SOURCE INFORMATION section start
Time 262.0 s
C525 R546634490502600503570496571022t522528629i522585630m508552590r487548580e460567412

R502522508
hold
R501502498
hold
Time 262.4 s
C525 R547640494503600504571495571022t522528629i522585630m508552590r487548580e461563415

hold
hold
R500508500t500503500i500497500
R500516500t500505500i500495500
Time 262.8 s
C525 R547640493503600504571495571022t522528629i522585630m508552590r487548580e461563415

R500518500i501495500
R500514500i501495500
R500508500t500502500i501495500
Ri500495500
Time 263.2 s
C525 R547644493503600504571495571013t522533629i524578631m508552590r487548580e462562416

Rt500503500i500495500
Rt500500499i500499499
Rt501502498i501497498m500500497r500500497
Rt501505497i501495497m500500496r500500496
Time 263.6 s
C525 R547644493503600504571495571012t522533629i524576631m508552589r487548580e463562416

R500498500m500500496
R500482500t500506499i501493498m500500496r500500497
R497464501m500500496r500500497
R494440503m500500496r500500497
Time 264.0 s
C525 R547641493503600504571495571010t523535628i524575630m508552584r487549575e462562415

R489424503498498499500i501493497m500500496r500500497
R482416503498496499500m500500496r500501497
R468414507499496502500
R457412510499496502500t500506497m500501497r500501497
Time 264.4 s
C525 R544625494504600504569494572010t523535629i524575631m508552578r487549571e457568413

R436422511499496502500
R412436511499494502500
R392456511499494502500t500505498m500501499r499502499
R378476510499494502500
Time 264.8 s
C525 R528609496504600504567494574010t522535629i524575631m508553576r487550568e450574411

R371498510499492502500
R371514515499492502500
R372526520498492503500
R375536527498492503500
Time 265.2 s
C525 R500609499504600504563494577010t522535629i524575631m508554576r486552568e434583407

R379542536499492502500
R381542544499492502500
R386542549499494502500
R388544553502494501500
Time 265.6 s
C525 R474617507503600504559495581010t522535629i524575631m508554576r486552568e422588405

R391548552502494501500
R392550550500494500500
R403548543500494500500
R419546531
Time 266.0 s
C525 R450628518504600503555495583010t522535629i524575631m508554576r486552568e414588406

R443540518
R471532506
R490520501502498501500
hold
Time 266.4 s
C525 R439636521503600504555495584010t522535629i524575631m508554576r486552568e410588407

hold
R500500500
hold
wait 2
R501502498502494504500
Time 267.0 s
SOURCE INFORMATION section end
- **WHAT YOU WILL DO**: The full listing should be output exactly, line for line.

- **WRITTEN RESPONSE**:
Time 262.0 s
C525 R546634490502600503570496571022t522528629i522585630m508552590r487548580e460567412

R502522508
hold
R501502498
hold
Time 262.4 s
C525 R547640494503600504571495571022t522528629i522585630m508552590r487548580e461563415

hold
hold
R500508500t500503500i500497500
R500516500t500505500i500495500
Time 262.8 s
C525 R547640493503600504571495571022t522528629i522585630m508552590r487548580e461563415

R500518500i501495500
R500514500i501495500
R500508500t500502500i501495500
Ri500495500
Time 263.2 s
C525 R547644493503600504571495571013t522533629i524578631m508552590r487548580e462562416

Rt500503500i500495500
Rt500500499i500499499
Rt501502498i501497498m500500497r500500497
Rt501505497i501495497m500500496r500500496
Time 263.6 s
C525 R547644493503600504571495571012t522533629i524576631m508552589r487548580e463562416

R500498500m500500496
R500482500t500506499i501493498m500500496r500500497
R497464501m500500496r500500497
R494440503m500500496r500500497
Time 264.0 s
C525 R547641493503600504571495571010t523535628i524575630m508552584r487549575e462562415

R489424503498498499500i501493497m500500496r500500497
R482416503498496499500m500500496r500501497
R468414507499496502500
R457412510499496502500t500506497m500501497r500501497
Time 264.4 s
C525 R544625494504600504569494572010t523535629i524575631m508552578r487549571e457568413

R436422511499496502500
R412436511499494502500
R392456511499494502500t500505498m500501499r499502499
R378476510499494502500
Time 264.8 s
C525 R528609496504600504567494574010t522535629i524575631m508553576r487550568e450574411

R371498510499492502500
R371514515499492502500
R372526520498492503500
R375536527498492503500
Time 265.2 s
C525 R500609499504600504563494577010t522535629i524575631m508554576r486552568e434583407

R379542536499492502500
R381542544499492502500
R386542549499494502500
R388544553502494501500
Time 265.6 s
C525 R474617507503600504559495581010t522535629i524575631m508554576r486552568e422588405

R391548552502494501500
R392550550500494500500
R403548543500494500500
R419546531
Time 266.0 s
C525 R450628518504600503555495583010t522535629i524575631m508554576r486552568e414588406

R443540518
R471532506
R490520501502498501500
hold
Time 266.4 s
C525 R439636521503600504555495584010t522535629i524575631m508554576r486552568e410588407

hold
R500500500
hold
wait 2
R501502498502494504500
Time 267.0 s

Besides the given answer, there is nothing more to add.